Component Technology Why I Chose It
News Fetching Brave Search API Good coverage, reasonable pricing
AI Analysis xAI Grok Fast, cost-effective, good at structured output
Backend AWS Lambda Serverless = pay only for what you use
Database AWS DynamoDB Fast reads, scales automatically
Frontend React Industry standard, great ecosystem
Hosting GitHub Pages Free for static sites

Why Serverless?

Traditional servers run 24/7 whether anyone is using them or not. That's expensive.

With AWS Lambda, I only pay when code executes.
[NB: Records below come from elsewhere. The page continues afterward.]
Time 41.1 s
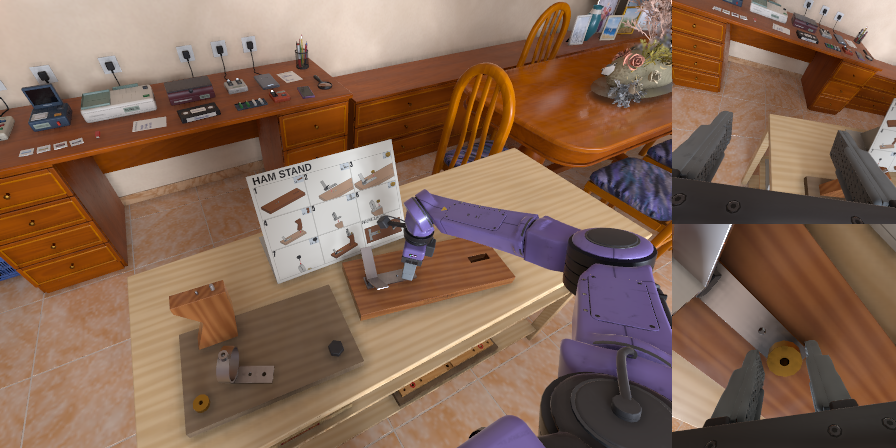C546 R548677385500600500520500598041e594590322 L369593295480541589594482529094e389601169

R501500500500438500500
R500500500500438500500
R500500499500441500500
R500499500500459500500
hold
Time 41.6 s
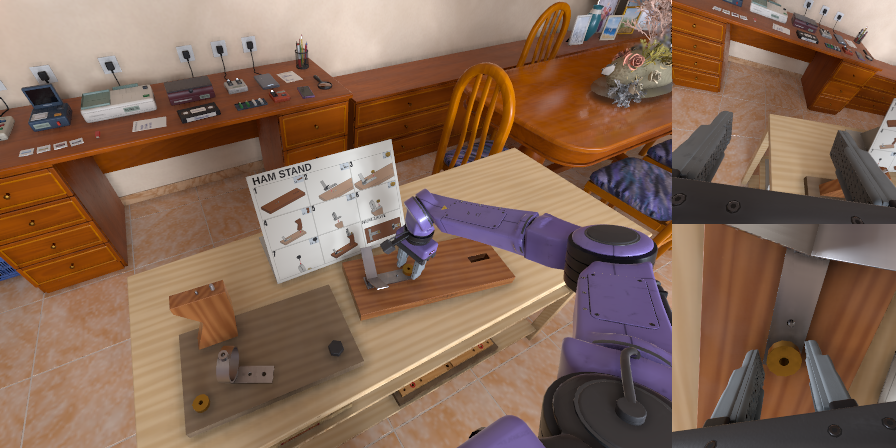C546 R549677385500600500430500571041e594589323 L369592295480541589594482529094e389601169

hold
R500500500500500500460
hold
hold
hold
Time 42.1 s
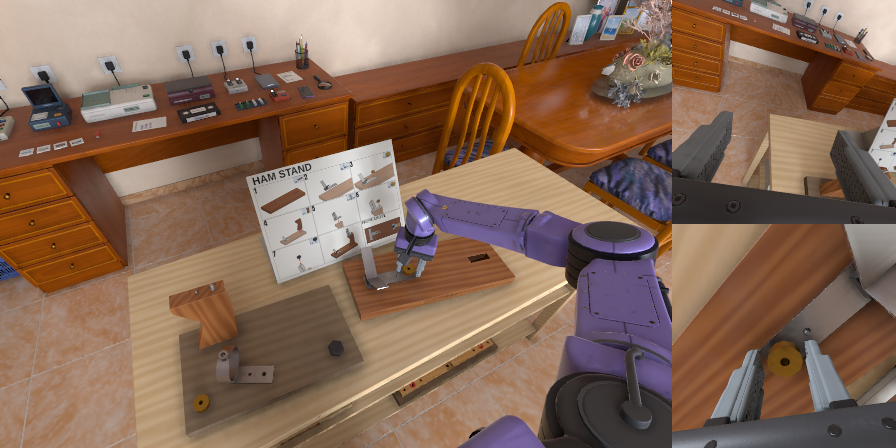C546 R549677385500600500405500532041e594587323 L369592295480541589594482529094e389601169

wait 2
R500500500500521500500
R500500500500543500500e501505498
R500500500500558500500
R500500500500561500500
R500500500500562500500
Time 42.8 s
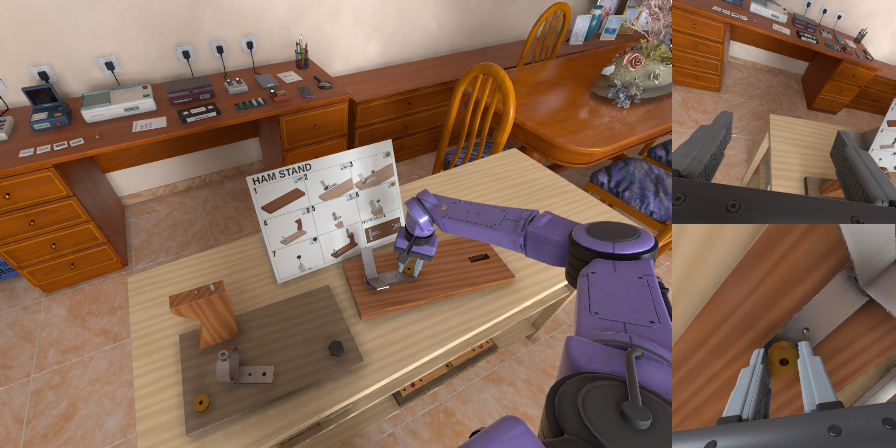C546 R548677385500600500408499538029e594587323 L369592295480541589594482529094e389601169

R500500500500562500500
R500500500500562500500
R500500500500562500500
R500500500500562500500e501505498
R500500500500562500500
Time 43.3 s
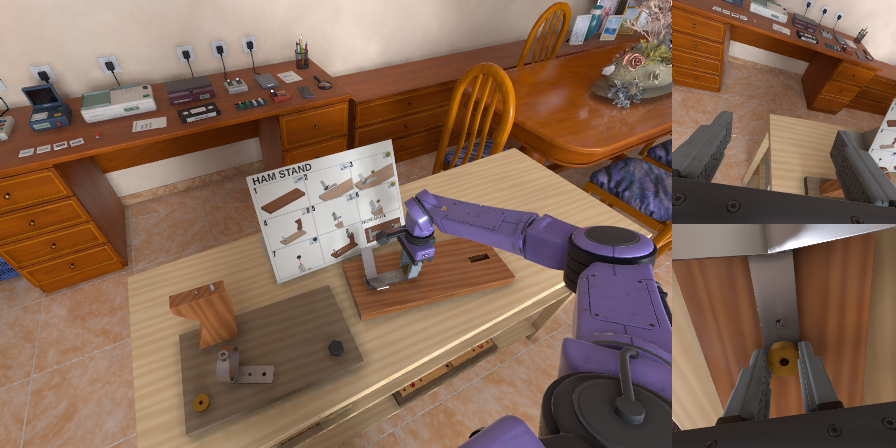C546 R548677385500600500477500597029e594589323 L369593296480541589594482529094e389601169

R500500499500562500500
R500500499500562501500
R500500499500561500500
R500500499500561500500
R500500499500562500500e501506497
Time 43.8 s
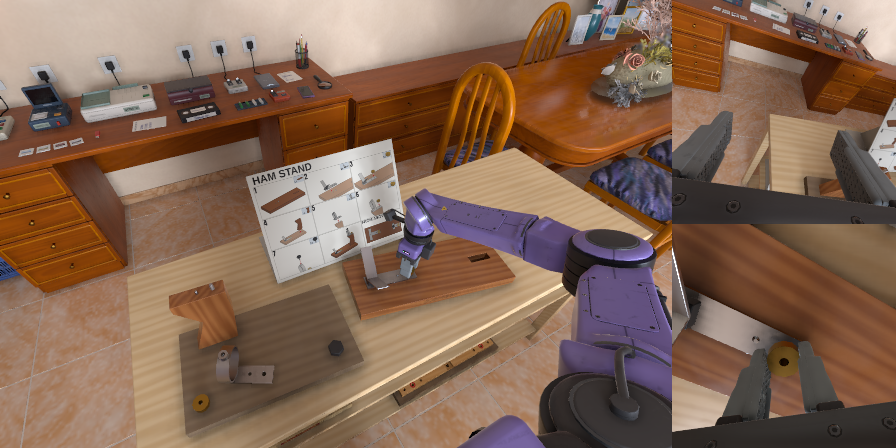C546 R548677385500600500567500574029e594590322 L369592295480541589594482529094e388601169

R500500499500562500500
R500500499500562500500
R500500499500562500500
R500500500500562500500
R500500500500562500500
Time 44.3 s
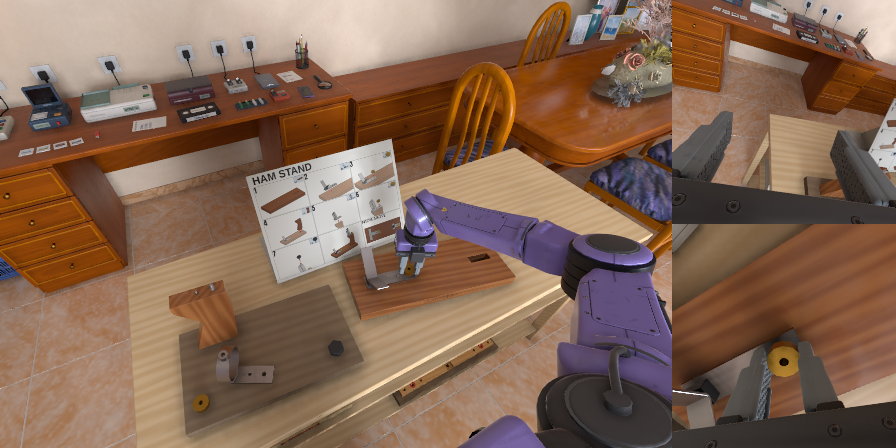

The system runs hourly to refresh topics, and on-demand when users request analysis. During off-peak hours, cost approaches zero.
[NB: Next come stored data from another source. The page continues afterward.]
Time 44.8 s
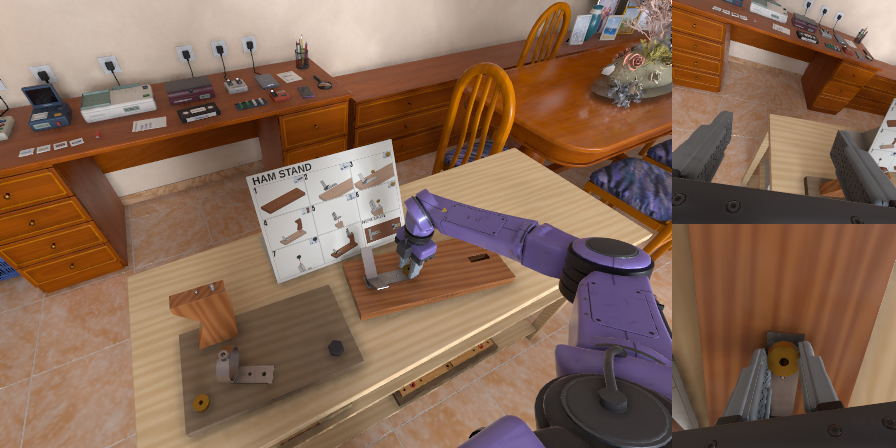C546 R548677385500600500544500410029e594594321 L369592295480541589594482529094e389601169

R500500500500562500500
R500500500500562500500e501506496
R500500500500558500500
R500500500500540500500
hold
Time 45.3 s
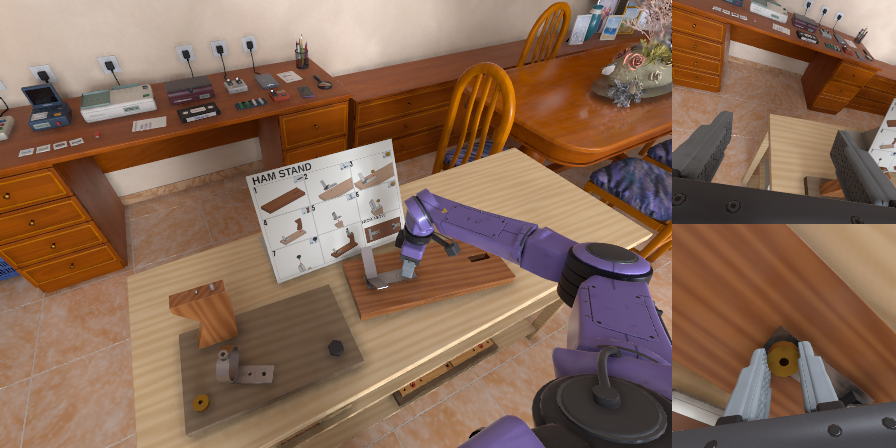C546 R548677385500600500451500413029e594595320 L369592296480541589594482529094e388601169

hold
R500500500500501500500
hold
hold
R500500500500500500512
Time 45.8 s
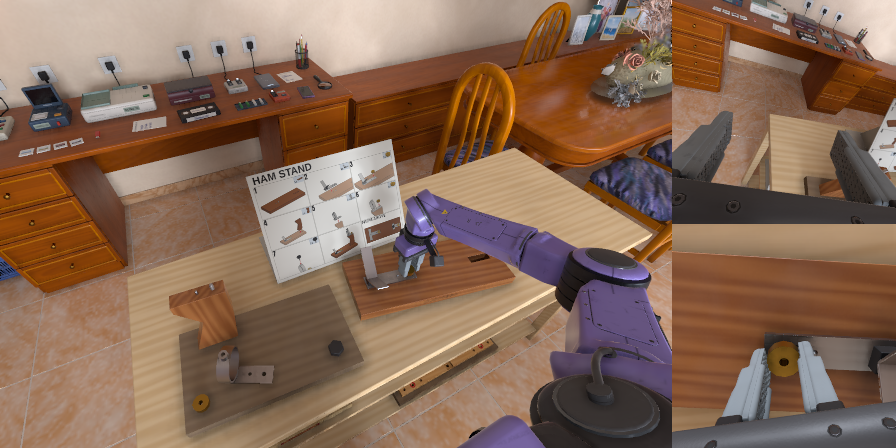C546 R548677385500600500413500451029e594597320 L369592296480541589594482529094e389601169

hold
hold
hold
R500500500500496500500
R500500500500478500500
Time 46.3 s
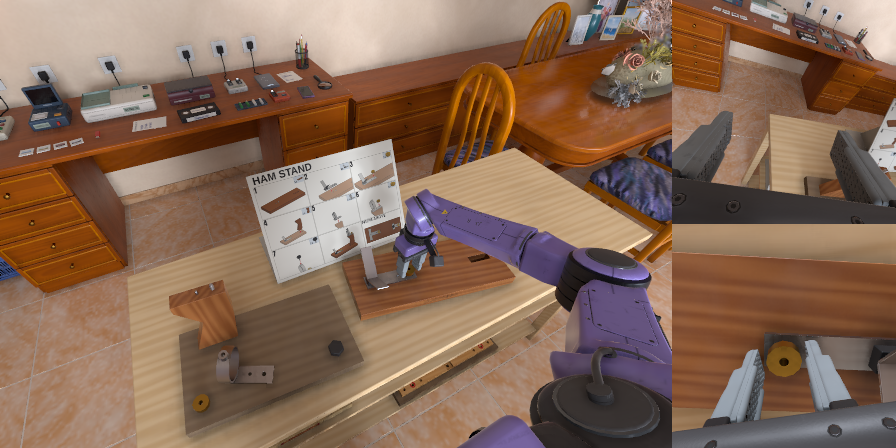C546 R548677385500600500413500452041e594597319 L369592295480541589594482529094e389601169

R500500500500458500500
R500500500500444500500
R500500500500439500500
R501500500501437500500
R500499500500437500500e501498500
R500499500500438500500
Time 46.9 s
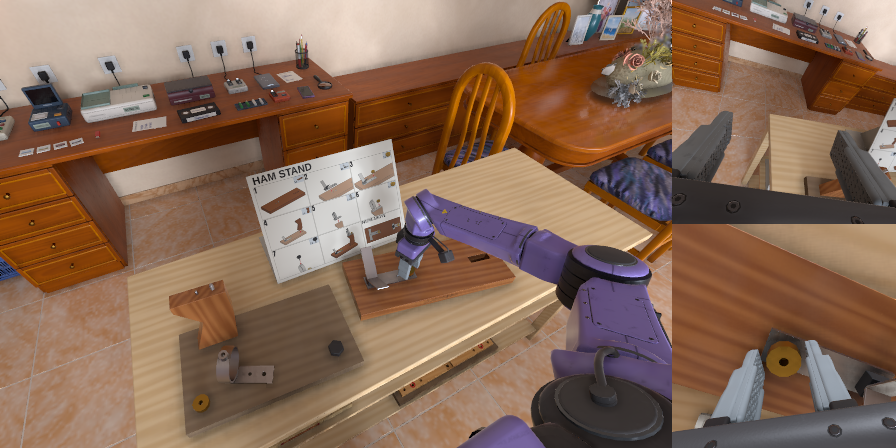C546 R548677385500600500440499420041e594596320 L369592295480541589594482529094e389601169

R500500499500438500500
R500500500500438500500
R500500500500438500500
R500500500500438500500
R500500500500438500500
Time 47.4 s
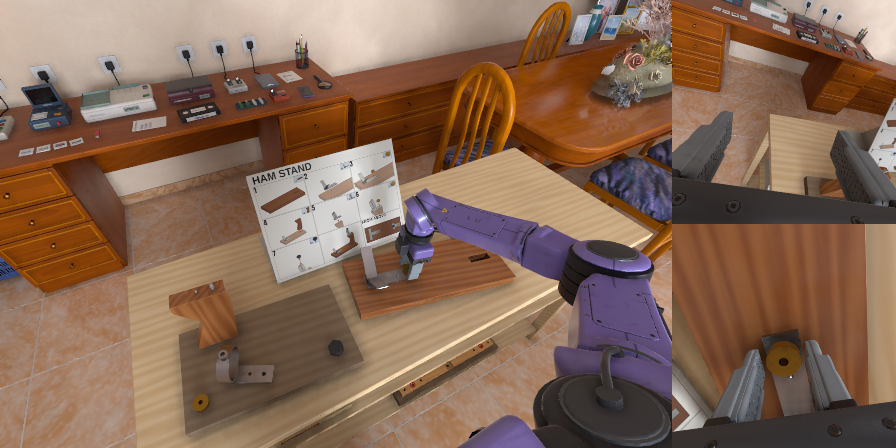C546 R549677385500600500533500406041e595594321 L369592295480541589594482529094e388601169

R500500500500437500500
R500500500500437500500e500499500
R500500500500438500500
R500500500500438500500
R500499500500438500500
For a side project that needs to be sustainable, this makes all the difference.

The Monthly Cost Breakdown

Service Monthly Cost (CAD)
Brave Search API ~$20
xAI Grok (topic clustering) ~$14
xAI Grok (analysis) ~$21
AWS Lambda ~$10
AWS DynamoDB ~$10
GitHub Pro ~$6
Total ~$81/month

That's about $2.70 per day — less than a single coffee.

Or put another way: half the cost of a Netflix subscription to run an AI system that processes news from around the world every hour.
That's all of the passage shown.